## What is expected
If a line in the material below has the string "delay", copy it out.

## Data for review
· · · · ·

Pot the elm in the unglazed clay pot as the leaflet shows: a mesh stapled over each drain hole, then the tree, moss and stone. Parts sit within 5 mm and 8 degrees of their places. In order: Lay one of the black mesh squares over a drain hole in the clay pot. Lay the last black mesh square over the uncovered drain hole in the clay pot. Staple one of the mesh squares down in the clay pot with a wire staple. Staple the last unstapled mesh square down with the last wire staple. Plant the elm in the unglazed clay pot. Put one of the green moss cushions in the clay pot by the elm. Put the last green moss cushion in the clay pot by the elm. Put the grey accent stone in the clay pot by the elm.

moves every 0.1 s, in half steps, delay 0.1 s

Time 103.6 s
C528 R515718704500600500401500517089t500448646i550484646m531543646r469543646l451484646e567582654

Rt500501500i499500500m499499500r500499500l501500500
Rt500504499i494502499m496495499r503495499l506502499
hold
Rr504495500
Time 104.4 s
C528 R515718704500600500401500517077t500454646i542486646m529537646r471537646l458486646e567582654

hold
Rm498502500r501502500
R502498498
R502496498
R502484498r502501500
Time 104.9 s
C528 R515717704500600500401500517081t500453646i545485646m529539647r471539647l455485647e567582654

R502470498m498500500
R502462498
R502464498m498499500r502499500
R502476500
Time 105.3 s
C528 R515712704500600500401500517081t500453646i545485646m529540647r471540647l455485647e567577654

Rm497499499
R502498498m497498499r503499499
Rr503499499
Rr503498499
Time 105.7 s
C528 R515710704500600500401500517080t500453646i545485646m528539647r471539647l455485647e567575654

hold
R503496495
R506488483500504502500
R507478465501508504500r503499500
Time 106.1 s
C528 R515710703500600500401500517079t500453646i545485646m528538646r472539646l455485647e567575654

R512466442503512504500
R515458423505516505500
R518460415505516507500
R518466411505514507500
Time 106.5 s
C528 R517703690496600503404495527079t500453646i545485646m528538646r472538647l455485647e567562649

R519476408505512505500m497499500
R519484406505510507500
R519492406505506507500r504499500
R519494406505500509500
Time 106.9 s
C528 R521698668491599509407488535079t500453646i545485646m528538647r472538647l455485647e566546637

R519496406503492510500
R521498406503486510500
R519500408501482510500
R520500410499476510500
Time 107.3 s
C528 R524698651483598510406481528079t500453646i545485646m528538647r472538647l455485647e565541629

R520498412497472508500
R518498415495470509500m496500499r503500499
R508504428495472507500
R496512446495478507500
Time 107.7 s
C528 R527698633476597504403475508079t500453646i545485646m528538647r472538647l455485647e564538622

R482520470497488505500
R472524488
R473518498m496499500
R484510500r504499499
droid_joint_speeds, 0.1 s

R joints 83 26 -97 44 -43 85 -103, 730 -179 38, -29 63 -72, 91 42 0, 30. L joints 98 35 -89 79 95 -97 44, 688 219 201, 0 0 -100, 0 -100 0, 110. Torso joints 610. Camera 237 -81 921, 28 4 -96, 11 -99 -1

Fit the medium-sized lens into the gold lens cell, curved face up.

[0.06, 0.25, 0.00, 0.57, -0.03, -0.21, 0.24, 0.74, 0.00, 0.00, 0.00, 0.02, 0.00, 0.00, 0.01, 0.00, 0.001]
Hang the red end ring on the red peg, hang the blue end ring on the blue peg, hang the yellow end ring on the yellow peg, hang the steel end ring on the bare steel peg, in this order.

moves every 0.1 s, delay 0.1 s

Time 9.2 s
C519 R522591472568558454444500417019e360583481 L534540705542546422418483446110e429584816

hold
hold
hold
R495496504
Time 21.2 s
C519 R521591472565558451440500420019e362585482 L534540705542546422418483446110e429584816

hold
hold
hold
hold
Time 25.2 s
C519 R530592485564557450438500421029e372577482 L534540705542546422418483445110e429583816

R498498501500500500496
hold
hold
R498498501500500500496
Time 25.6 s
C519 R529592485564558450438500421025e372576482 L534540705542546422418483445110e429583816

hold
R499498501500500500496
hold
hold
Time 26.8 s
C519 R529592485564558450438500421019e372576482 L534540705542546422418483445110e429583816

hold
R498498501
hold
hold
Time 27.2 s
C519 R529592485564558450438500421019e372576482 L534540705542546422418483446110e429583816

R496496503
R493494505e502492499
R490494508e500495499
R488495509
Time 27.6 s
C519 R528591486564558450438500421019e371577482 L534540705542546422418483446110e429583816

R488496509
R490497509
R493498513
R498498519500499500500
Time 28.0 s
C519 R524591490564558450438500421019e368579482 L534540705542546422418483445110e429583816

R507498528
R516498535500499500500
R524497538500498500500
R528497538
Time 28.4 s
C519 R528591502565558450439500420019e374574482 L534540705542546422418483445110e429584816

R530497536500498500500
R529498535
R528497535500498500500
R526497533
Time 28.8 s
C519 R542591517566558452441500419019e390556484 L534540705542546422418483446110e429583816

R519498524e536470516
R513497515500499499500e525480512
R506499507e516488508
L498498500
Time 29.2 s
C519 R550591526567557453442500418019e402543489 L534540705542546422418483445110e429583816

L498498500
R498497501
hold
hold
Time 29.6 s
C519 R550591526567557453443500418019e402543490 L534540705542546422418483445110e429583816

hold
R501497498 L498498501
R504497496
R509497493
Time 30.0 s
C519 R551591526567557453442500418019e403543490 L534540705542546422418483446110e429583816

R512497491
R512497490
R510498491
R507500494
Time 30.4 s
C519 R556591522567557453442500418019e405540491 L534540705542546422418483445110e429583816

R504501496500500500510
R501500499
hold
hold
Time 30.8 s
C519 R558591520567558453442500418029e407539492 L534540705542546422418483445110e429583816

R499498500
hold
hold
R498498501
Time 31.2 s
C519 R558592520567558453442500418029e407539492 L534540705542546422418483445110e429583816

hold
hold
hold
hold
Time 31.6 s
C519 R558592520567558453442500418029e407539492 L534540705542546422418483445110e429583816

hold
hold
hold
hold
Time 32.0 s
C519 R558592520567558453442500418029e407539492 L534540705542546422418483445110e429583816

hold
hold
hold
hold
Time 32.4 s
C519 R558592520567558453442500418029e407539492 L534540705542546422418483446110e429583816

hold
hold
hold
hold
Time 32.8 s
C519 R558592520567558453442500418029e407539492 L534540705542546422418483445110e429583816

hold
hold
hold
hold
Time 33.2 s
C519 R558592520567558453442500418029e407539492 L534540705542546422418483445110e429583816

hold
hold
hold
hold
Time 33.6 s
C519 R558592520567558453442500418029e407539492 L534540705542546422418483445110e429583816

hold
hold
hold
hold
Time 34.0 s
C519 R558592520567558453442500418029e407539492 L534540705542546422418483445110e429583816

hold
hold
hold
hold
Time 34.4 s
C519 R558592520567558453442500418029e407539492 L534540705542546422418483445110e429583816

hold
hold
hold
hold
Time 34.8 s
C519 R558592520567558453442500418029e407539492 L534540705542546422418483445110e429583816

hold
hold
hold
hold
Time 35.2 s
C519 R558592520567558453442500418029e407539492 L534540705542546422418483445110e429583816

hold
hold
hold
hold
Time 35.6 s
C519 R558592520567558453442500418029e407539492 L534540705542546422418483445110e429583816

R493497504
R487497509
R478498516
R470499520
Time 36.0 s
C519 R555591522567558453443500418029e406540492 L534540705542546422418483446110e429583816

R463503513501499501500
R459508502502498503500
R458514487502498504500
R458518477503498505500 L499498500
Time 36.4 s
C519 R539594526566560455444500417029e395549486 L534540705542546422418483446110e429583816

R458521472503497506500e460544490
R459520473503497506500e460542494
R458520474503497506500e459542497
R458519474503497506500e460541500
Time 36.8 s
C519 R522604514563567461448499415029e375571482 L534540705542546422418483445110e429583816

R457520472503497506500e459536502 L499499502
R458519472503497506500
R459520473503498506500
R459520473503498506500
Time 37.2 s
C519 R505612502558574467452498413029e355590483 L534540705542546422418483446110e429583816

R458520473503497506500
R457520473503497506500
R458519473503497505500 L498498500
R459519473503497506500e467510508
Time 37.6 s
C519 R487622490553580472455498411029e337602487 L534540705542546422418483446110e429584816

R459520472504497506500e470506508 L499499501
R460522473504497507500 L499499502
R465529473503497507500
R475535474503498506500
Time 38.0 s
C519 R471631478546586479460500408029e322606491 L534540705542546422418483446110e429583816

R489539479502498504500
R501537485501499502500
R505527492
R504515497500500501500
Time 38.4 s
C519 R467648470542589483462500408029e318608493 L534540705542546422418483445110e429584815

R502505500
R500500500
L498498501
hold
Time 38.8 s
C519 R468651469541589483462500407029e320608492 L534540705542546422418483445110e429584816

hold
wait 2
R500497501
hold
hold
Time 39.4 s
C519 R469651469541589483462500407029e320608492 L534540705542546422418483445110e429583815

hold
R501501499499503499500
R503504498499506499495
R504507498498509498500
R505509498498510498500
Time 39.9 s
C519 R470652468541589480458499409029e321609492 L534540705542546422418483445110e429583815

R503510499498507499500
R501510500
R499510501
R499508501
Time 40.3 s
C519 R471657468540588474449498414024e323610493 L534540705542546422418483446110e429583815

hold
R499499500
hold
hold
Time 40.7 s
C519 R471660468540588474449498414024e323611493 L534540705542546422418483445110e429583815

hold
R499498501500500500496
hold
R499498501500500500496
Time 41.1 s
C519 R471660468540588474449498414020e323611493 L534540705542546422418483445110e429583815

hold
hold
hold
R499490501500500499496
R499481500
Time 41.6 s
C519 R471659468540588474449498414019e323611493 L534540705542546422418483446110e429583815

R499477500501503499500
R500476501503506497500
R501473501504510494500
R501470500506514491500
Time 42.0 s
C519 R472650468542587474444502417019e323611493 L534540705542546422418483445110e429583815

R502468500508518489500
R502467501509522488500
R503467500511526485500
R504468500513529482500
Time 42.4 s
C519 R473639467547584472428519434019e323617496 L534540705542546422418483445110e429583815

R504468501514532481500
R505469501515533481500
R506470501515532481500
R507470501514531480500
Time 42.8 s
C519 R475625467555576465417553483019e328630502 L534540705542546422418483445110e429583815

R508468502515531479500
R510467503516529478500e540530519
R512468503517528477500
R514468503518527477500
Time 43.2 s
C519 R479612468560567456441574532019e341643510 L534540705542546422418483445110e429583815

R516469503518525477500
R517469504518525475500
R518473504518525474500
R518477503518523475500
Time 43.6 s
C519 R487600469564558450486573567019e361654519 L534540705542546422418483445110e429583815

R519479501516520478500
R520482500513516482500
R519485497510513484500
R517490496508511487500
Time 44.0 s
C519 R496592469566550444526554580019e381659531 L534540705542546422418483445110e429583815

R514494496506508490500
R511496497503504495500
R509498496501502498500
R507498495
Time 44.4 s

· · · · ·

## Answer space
moves every 0.1 s, in half steps, delay 0.1 s
moves every 0.1 s, delay 0.1 s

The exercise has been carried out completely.